What is the business case for using personas?

Posted by Chris Adams

Article Rating // 4287 Views // 0 Additional Answers & Comments

Categories: Business Analysis, Systems Analysis, Requirements Analysis (BABOK KA)

ANSWER

Many organizations that lack experience with personas don't fully understand the value of them.  Furthermore, personas can be difficult for the inexperience team member to properly create.  

The most common question tends to be, "We are trying to increase business and our customer base. How does focusing more on 1 or 2 personas align with this goal?"

Intuitively people tend to think that in order to satisfy the needs of a large audience or wide array of users they need to make the functionality of the product or application as broad as possible.

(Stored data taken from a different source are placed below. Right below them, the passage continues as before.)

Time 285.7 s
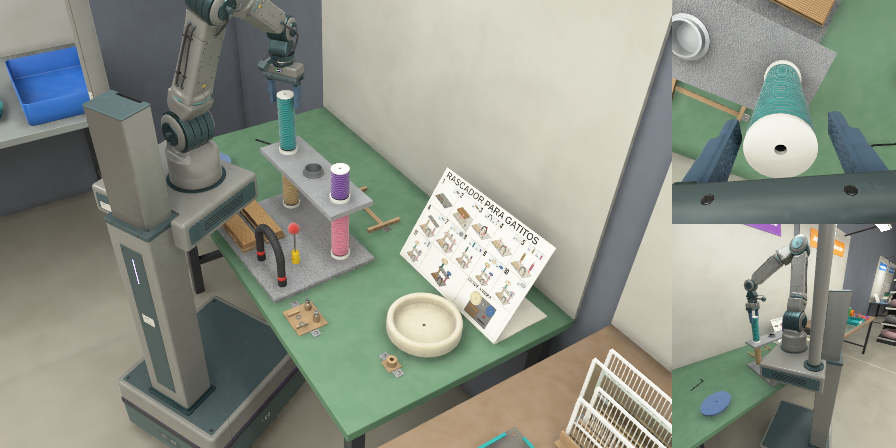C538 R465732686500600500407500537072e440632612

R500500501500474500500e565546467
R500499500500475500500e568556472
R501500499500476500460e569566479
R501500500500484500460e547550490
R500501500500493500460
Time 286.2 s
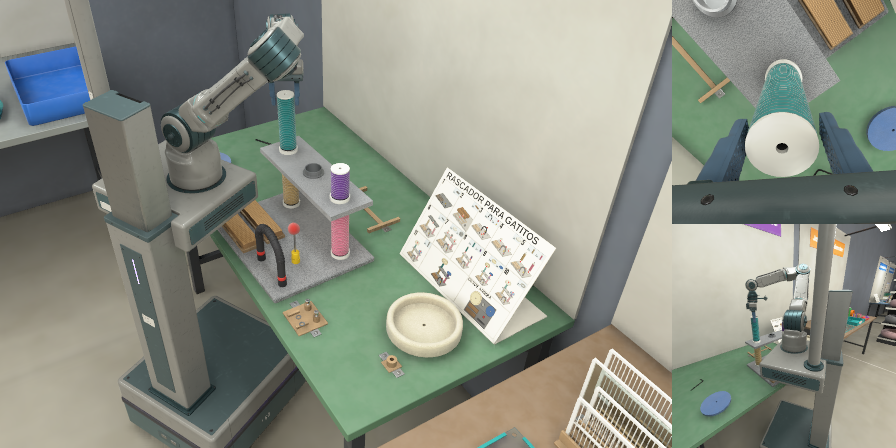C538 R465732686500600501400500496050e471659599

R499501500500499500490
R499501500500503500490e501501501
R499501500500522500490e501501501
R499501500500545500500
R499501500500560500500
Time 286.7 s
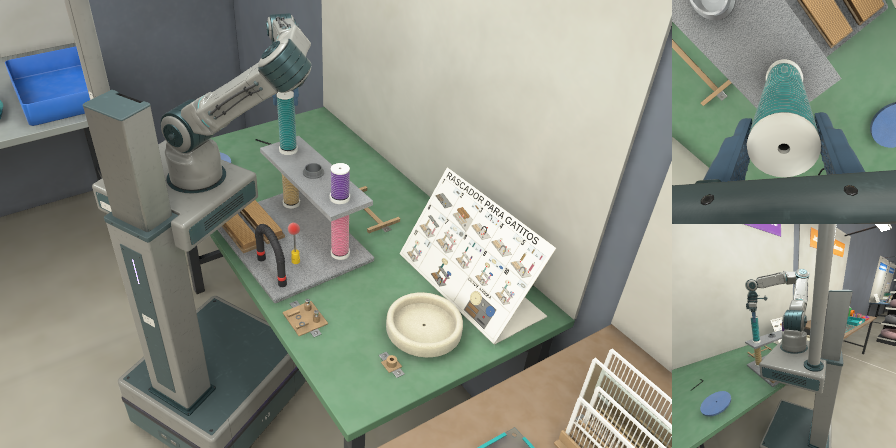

This is wrong. When you try to design for everyone, you delight no one.  You end up with a very mediocre product. If you focus on delighting your primary persona then those represented by your secondary persona(s) should also be satisfied due to overlap in needs. A good analogy to remember is this: widening your target doesn't improve your aim.

So what happens without the use of personas?

  • Every time a customer makes a request the design changes because the team is trying to satisfy the desires of everyone.
  • Everyone on the team has a different idea about who they are designing for.
  • Team members end up making design decisions based on what they believe the user would prefer which can vary from team member to team member.
  • The team struggles to understand how requirements and features should be prioritize. 
  • The user that the team is designing for is only vaguely understood leading to lots of blurry edge-requirements.
  • The team spends precious develop time on edge-features that rarely ever get used.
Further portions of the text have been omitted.